Commission income and profitability will continue to rise as long as market activity increases. Daily turnover at the stock exchange jumped 16 per cent last year to HK$62.6 billion.

To help the industry grow, the government could cancel the stamp duty on transactions

To help the industry grow, the government could cancel the stamp duty on transactions. The city is one of the few places that still collects such duty.

A major factor affecting the livelihood of the city's brokers is Beijing's policy on capital markets.

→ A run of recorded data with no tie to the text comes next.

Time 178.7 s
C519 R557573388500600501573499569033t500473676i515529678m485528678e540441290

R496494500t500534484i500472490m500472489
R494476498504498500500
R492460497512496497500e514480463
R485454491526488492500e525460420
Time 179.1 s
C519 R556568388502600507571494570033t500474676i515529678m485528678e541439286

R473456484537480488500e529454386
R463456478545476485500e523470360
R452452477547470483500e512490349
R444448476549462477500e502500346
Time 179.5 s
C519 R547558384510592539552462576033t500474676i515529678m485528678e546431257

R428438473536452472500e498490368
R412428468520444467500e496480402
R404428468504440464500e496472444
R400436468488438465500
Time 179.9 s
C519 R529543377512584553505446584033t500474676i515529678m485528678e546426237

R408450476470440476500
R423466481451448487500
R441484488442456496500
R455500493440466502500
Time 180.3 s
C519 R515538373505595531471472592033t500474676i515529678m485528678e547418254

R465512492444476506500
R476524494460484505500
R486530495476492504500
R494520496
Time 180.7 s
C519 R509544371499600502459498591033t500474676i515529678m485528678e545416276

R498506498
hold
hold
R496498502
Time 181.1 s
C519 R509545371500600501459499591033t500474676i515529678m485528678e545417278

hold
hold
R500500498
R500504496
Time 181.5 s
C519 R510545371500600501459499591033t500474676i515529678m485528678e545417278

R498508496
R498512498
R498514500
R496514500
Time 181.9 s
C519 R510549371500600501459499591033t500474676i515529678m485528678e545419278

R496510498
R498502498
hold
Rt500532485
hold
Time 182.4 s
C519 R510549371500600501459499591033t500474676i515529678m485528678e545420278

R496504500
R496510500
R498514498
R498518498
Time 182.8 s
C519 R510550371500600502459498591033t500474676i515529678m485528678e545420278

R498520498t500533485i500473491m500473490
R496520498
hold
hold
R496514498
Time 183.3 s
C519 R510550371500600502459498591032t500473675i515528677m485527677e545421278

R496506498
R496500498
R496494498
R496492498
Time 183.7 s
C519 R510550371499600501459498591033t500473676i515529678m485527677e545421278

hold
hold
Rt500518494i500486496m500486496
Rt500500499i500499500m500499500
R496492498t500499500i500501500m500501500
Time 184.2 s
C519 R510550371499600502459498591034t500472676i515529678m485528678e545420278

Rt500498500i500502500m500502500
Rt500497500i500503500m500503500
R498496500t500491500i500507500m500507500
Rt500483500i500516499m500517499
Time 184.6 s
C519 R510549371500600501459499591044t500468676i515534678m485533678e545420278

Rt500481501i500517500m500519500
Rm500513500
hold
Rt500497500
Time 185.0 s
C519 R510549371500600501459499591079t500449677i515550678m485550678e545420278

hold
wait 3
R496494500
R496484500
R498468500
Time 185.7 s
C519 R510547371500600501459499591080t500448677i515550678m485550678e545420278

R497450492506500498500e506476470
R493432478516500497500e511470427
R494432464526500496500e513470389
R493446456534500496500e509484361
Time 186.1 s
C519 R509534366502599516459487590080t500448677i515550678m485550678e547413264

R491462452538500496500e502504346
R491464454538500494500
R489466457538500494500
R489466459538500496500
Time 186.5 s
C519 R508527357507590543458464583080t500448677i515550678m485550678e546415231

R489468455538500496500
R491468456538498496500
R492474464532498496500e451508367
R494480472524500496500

State-owned Citic surprised the market last week with a plan for a reverse takeover of Citic Pacific. Other state-owned firms are expected to follow the listing move, which would boost market turnover substantially.

Hong Kong brokers had their golden days in 2007 following an apparent shift in central government policy.

The industry's net profit peaked at HK$32.4 billion that year when Beijing said in August it might start a "through-train" scheme to allow mainlanders to directly invest in the Hong Kong market. Turnover reached HK$200 billion a day.

But three months later, it announced that the plan would not go ahead and the market turned quiet again.

Beijing said last year it would expand the qualified domestic institutional investor scheme to allow mainlanders to invest more in offshore markets, including Hong Kong.

If this reform materialises, it will be good news for brokers.

Interestingly, a breakdown of the profit data for the 450 that trade local stocks shows big is not necessarily beautiful.

Combined profit at the largest 14 brokers fell 4 per cent to HK$3.23 billion last year. The 51 medium-sized ones were the best performers - their profit was HK$4.03 billion, 8.7 times that in 2012. The 385 smallest players did not do too bad, either - their profit jumped almost five times to HK$1.76 billion.

One fact worth noting is the rise in margin financing - money lent for investing in the market. Outstanding loans leapt 46 per cent to HK$85.8 billion.

That could be a sign the market is becoming more speculative. The regulators best keep an eye on it.